WHAT IT TAKES TO WIN
To win in Boardercross, a rider has to have it all. Racing down the course of tables, jumps, banked turns and hips is like snowboarding in a pinball machine.
The sport stands out in snow competitions, says Tom Collins, executive director of the USASA, based in Truckee, Calif.
"It's real racing. There are no clocks, no judges. The gate drops and it's you against five others," he says. "It requires speed, agility and the ability to get out of everybody's way and handle traffic."
Collins says Boardercross is more popular every year, and in 2006 will be included in the Olympic Games as snowboard cross.
To prepare for the challenge her sport presents, Baker-Haight works relentlessly on terrain park rails and jumps. She spends lots of time at Breckenridge's massive Peak 8 park and also boards at other resorts, on Loveland Pass and on the flank of Pikes Peak, launching most often from mile 15 3/4 on the highway. This season, she's trying for 85 days on the snow in Colorado, where the season lasts about 150 days, and she almost has reached that goal.

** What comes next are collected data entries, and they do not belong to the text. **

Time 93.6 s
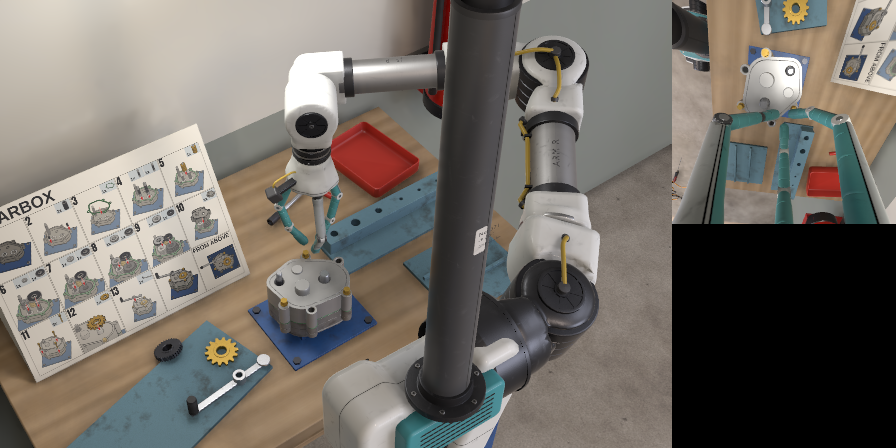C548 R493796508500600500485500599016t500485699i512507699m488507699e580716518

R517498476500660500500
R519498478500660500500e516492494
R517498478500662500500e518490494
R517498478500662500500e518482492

She usually heads for the mountains with her snowboarder husband, Dominic Haight, and their two dogs, a pit bull-St. Bernard mix and an Australian shepherd.
At resorts, the dogs wait patiently in the car. In backcountry areas like Loveland Pass, the dogs get to play in the snow while their owners ride.
Haight is an expert boarder, but he doesn't compete. Instead, he's working on getting his coaching credentials in the USASA. That's the next step for the couple, who want to start a snowboard team for young boarders from El Paso and Teller counties with their friend, Andy Bruce. Bruce was ranked seventh in the nation at the USASA competition at Angel Fire, and travels with Baker-Haight and her husband to contests around the Rocky Mountains.